New Orleans isn’t the only place to celebrate Mardi Gras

Brianna Corley
Arts and Living Editor

The bright beads and sticky streets make for invigorating atmosphere hard not to get lost in when celebrating Mardi Gras in New Orleans, Louisiana but is the “Big Easy” really the only, all-encompassing way to celebrate?

It’s easy to forget that Mardi Gras is not just about alcohol and flashy parades but is a cultural tradition with incredible history and background. There are tons of different ways to celebrate, most often overlooked.

The “Courir de Mardi Gras”, which is held throughout Louisiana’s Cajun country, encompasses tradition and is often regarded as the real Mardi Gras. The festivities include going around town in groups begging for food to be used in a communal gumbo at the day’s end.

The celebration’s main event is the traditional run led by the Capitaine of the Mardi Gras who dons a cape and rides a horse. With costumed participants and onlookers, the run is comprised of chasing a live chicken, the communal gumbo’s most prized ingredient.

People can expect lots of fun at the “Courir de Mardi Gras”, but even aside from the most traditional form of Mardi Gras, celebration comes in many forms.

Parades from Louisiana range from small-scale affairs to extravagant night fun.

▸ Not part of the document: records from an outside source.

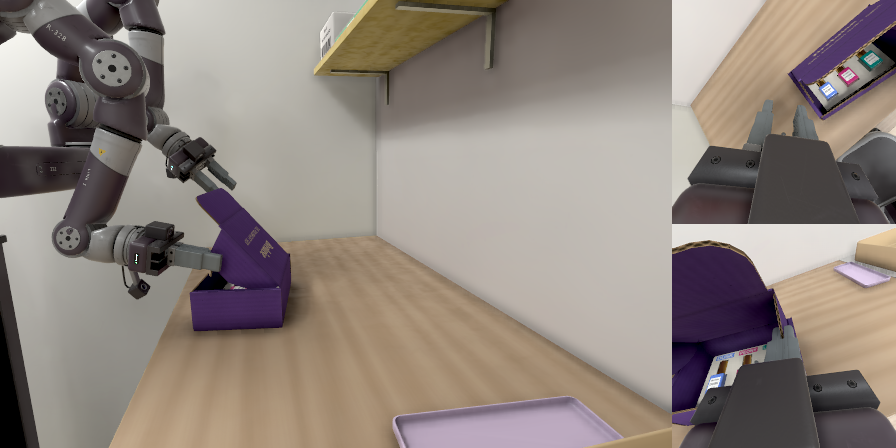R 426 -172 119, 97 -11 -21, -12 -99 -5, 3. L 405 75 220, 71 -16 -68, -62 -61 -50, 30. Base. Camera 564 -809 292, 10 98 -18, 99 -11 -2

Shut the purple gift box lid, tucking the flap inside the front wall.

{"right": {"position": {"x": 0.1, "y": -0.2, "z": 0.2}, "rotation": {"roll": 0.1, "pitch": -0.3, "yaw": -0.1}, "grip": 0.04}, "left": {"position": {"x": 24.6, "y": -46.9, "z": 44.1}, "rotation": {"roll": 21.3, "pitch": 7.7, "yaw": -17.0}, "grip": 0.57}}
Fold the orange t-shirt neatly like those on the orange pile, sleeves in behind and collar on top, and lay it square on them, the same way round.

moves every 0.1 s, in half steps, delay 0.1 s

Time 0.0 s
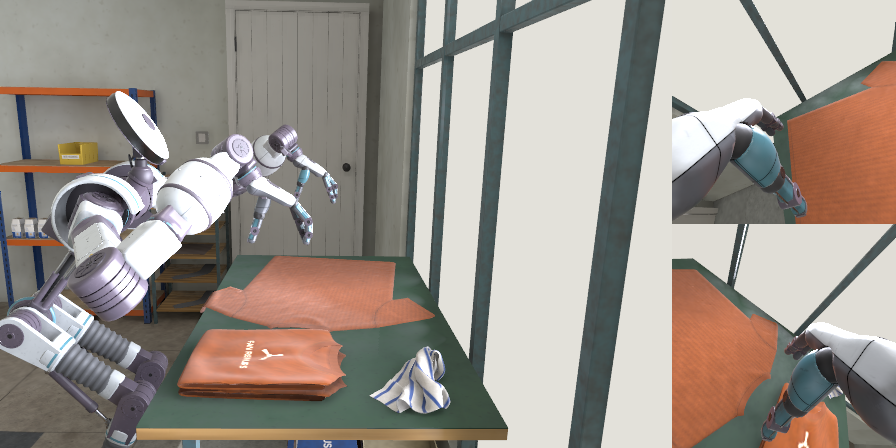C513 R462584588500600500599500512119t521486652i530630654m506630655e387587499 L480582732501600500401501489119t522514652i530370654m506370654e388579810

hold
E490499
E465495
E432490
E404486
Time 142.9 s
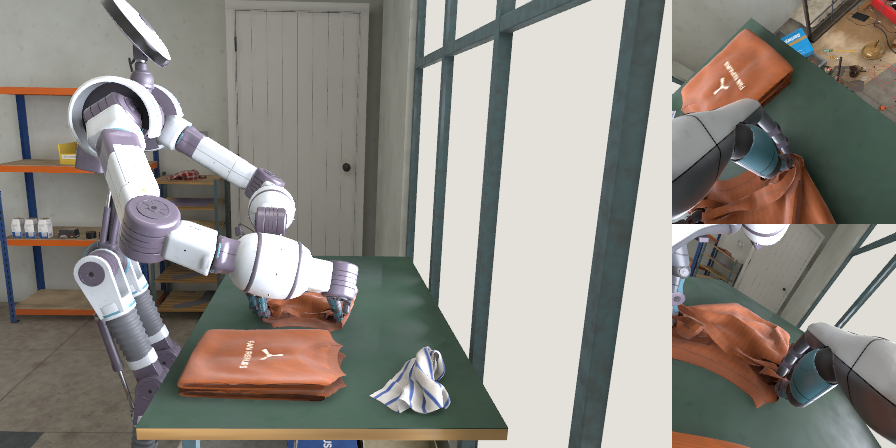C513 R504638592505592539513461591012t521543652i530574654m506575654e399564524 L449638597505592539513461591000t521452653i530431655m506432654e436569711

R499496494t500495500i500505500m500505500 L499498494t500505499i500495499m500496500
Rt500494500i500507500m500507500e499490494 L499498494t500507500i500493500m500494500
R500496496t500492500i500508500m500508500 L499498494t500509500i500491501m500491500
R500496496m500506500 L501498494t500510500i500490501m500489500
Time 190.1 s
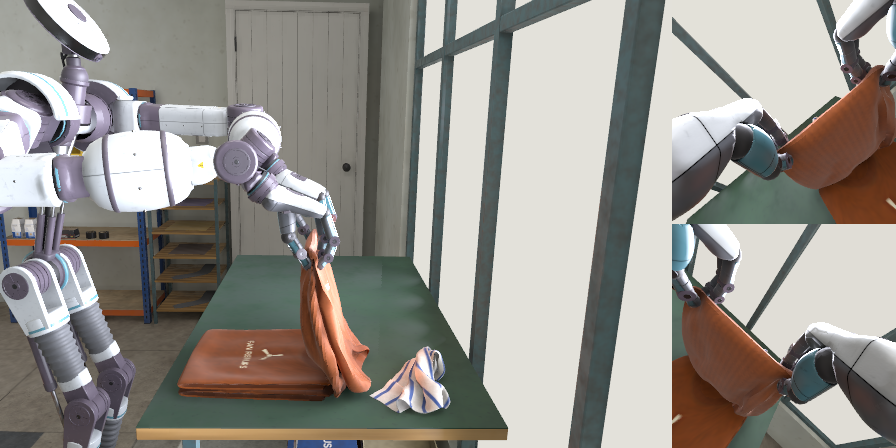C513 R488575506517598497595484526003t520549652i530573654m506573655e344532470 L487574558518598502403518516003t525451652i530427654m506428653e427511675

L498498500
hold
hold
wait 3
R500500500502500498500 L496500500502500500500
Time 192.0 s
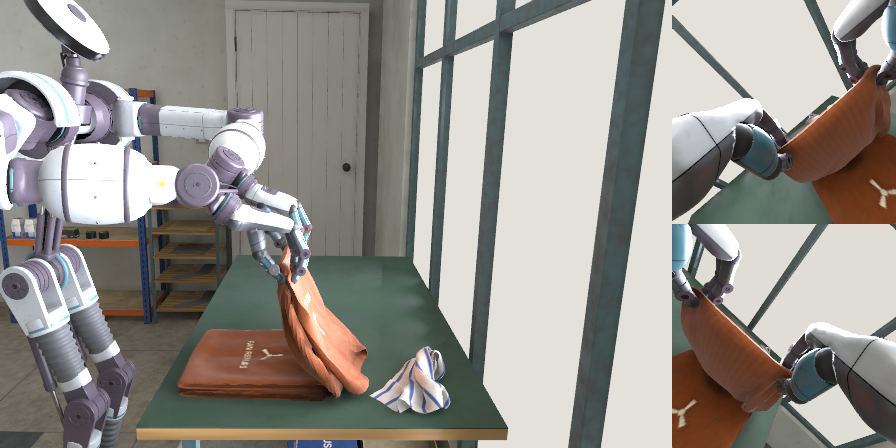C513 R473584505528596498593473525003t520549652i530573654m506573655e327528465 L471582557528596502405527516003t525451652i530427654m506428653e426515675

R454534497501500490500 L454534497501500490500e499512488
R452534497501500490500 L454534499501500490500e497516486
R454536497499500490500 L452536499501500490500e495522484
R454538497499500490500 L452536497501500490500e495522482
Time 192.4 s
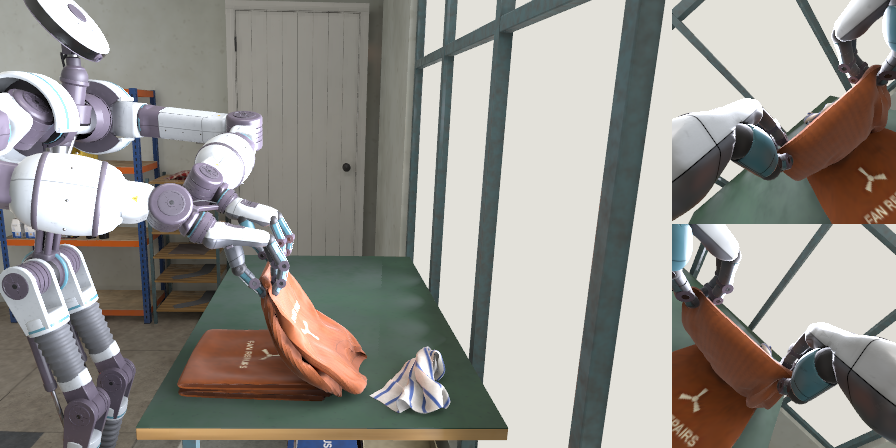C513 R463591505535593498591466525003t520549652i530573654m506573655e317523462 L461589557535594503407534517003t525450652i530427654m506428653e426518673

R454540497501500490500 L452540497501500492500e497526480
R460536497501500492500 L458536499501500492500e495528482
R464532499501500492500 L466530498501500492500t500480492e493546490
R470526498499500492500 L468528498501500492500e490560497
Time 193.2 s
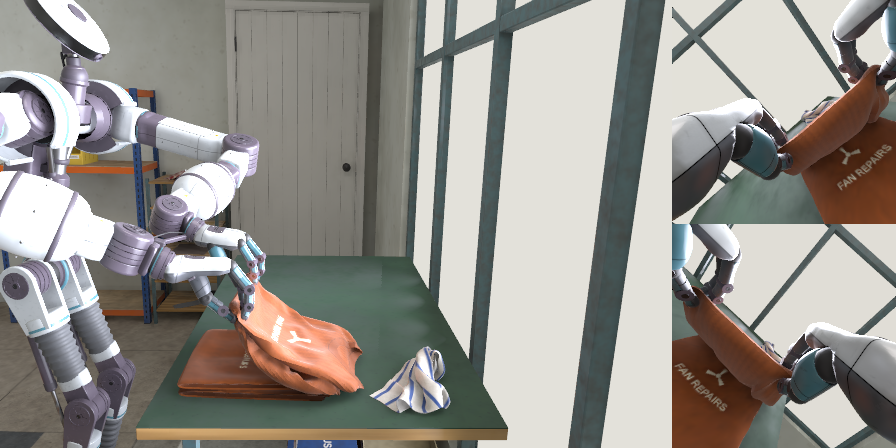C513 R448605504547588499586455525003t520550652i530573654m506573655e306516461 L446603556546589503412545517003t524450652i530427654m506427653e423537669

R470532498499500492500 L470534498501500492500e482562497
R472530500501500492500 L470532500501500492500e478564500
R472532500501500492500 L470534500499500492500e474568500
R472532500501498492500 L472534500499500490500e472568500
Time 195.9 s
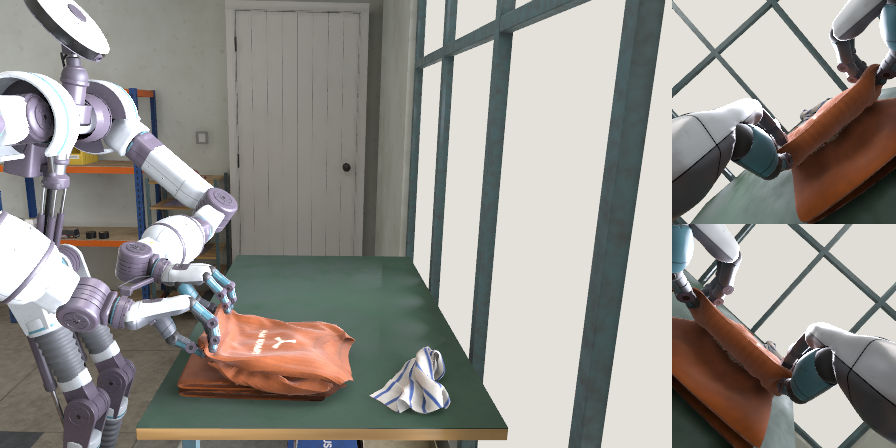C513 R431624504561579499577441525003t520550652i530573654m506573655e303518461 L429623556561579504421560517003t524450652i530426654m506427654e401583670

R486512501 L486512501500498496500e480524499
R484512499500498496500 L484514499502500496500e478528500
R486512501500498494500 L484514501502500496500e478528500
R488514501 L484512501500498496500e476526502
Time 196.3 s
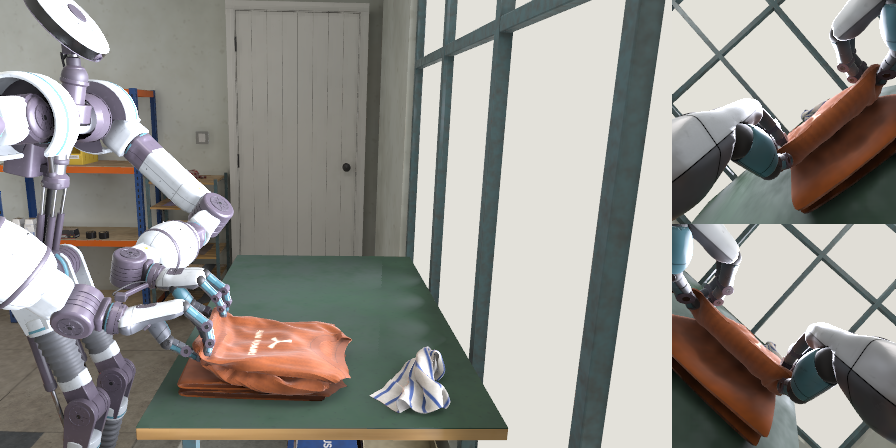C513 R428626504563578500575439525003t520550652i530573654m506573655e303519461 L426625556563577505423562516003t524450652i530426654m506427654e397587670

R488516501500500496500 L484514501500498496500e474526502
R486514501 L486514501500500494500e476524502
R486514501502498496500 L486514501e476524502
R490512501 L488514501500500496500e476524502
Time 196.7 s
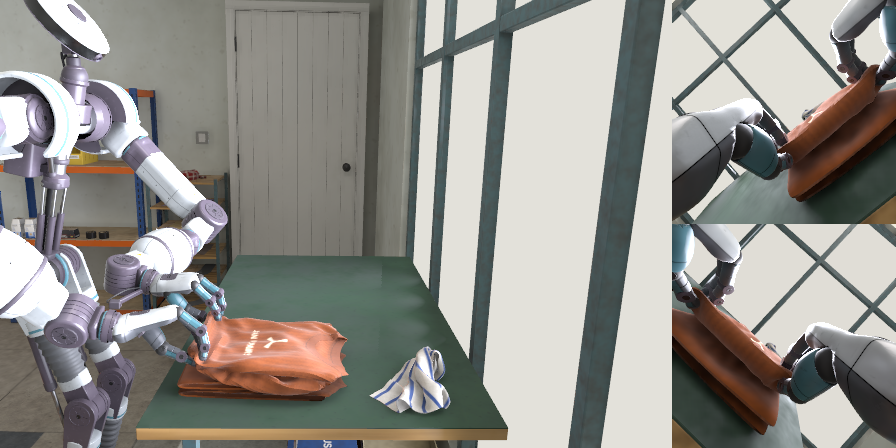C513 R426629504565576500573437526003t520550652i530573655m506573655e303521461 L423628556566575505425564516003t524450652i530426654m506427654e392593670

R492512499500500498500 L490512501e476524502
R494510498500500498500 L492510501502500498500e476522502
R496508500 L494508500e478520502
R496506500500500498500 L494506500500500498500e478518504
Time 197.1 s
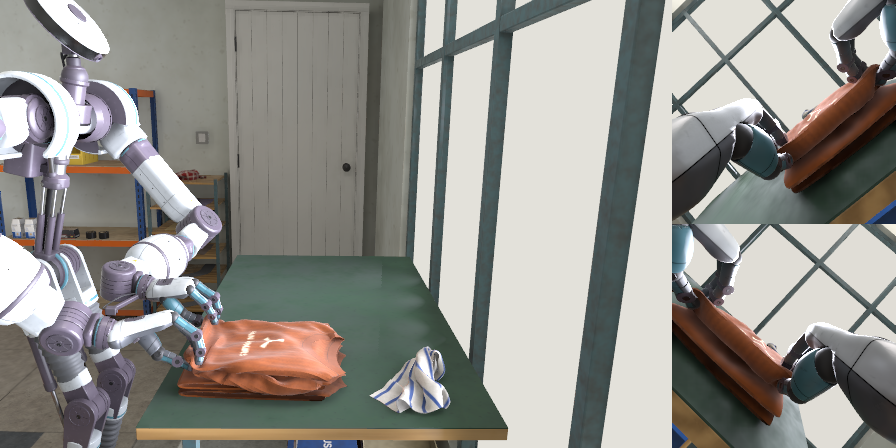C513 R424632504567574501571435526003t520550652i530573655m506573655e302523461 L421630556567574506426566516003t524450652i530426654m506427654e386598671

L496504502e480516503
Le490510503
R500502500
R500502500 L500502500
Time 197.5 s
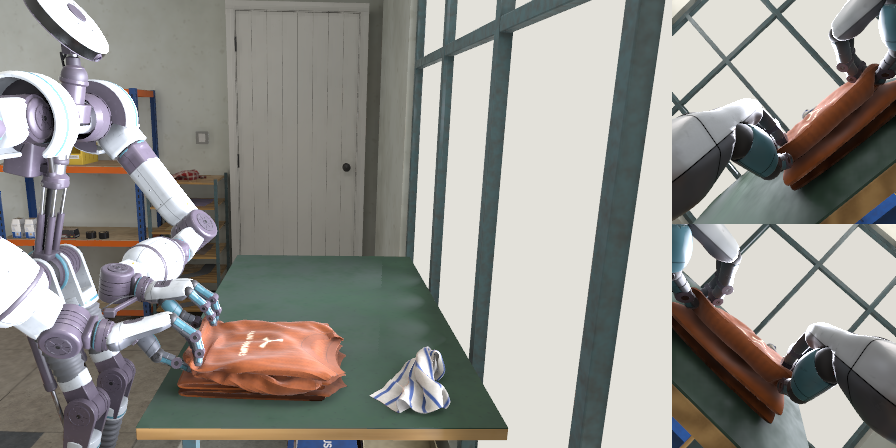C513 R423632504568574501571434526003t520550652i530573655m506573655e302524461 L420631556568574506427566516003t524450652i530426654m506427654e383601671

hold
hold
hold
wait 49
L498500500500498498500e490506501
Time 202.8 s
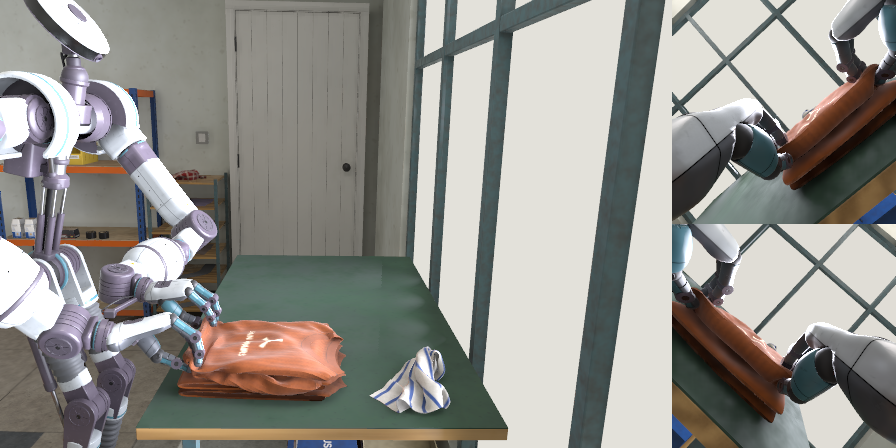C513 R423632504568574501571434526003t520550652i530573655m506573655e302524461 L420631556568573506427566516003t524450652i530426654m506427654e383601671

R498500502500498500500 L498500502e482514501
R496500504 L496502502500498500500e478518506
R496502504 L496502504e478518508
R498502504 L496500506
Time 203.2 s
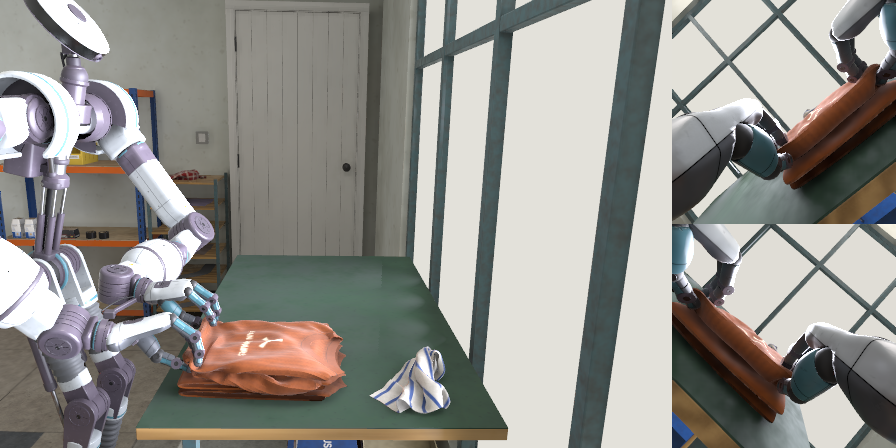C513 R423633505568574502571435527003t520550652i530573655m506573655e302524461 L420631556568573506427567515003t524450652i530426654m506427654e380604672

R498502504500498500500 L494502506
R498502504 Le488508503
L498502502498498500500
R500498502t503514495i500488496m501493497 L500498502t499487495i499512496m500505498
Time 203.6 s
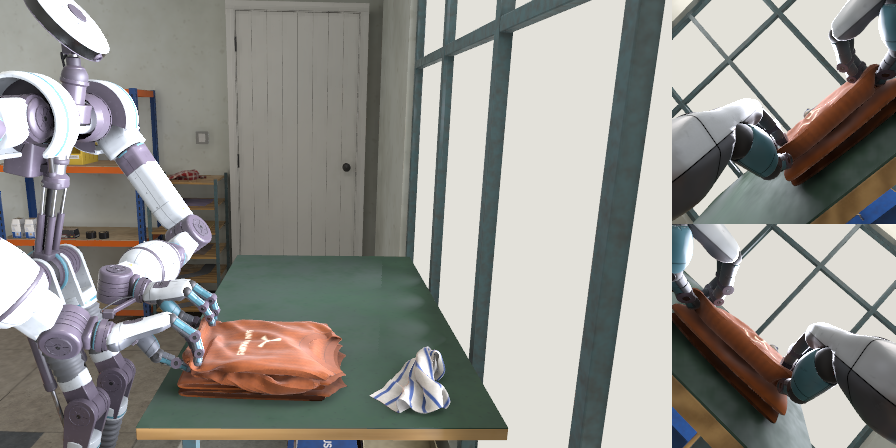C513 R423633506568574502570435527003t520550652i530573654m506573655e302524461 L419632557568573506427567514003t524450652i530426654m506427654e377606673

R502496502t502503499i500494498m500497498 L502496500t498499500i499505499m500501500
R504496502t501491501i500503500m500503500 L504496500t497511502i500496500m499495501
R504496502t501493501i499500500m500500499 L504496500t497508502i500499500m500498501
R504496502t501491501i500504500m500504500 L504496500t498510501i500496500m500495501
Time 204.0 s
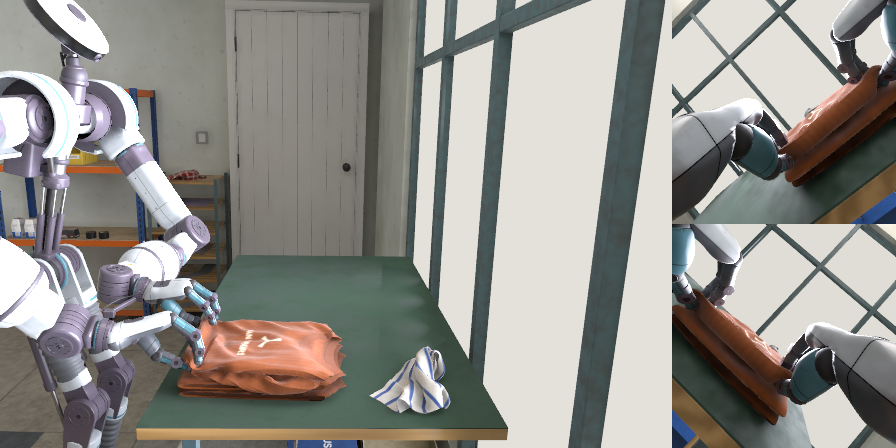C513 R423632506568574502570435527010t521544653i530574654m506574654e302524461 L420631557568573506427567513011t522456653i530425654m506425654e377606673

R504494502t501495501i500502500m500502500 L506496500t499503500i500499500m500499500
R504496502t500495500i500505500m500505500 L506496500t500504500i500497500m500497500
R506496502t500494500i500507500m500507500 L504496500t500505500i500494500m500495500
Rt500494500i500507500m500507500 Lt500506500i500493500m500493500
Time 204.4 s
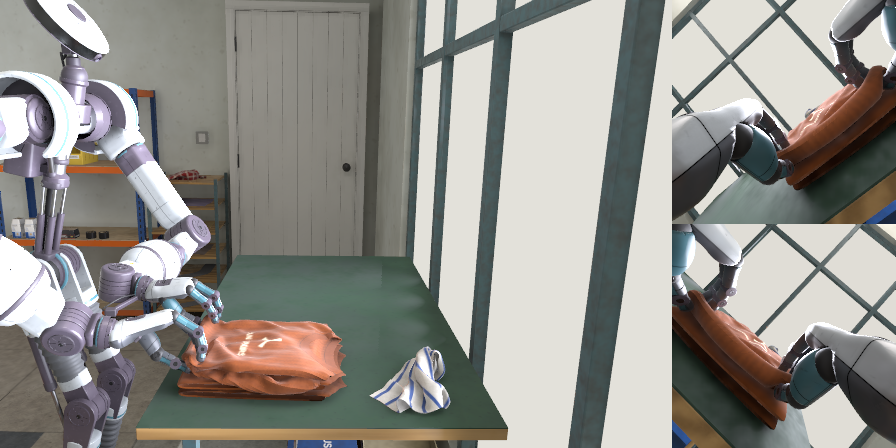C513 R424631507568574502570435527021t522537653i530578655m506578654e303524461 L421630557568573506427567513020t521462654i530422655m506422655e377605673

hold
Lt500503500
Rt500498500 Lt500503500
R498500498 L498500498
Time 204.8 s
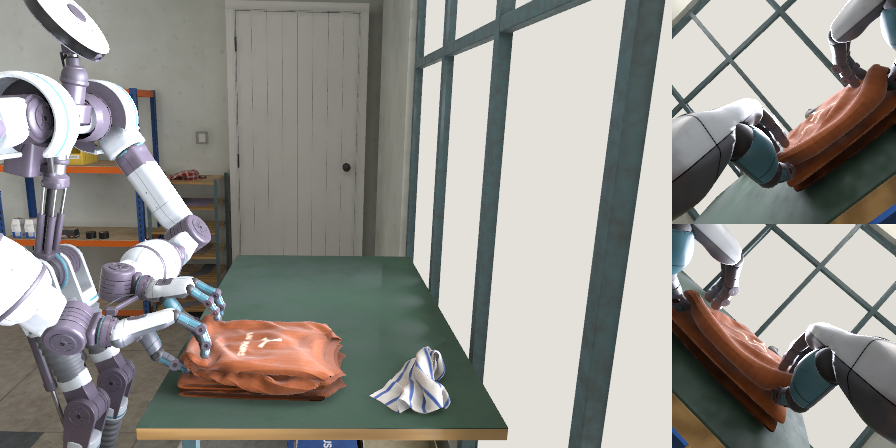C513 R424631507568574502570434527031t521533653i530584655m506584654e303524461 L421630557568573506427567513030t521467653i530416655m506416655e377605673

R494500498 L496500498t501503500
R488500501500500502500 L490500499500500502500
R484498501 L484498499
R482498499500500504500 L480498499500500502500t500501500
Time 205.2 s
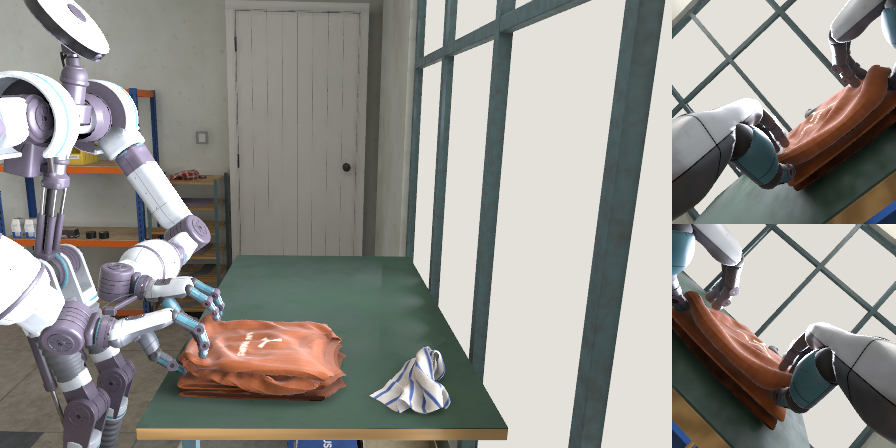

Some celebrations even bleed over into other states such as Biloxi, Mississippi and Mobile, Alabama, which have both become known for their Mardi Gras festivals.

Mardi Gras can simply encompass buying a king cake and keeping up with who receives the baby each year.

As long as you encompass its fun spirit, and “laissez les bons temps rouler”, Mardi Gras can be celebrated anywhere, any way.

No one parties like New Orleans

Emily Snyder
Design Editor

While Mardi Gras may have originated in Mobile, Alabama, New Orleans, Louisiana is the city that truly brought it to life. Nothing can compare to the energy that New Orleans brings to the holiday. The entire city comes together to party and celebrate for weeks before the final day of partying on Fat Tuesday, this year starting on Jan. 4.


Growing up, I always looked forward to Mardi Gras because those weeks were filled with energy and pride in my city. No one else can keep such buzzing energy going for weeks, and we pride ourselves in our partying. Mardi Gras is when we celebrate our city and who we are for going through everything we have.


But Mardi Gras isn’t all about the parades. New Orleans holds true to tradition and hosts Mardi Gras balls with kings, queens and debutantes while dancing all night. These are sponsored by the parade krewes and can be bigger parties than the parade itself.


The Krewe of Bacchus throws a wild parade and an even wilder afterparty that is fitting of the wine god it’s named after. Even Bacchus has nothing on the Krewe of Endymion that throws a party in the Superdome. It cannot be topped by any other Mardi Gras celebration in the U.S.


Mobile can pride themselves on being the first, but they have nothing on New Orleans.


If Mardi Gras isn’t filled with weeks of wild partying, people asleep in their reserved spots the morning after, and streets littered with special throws, beads, medallions and toys, then I don’t want it.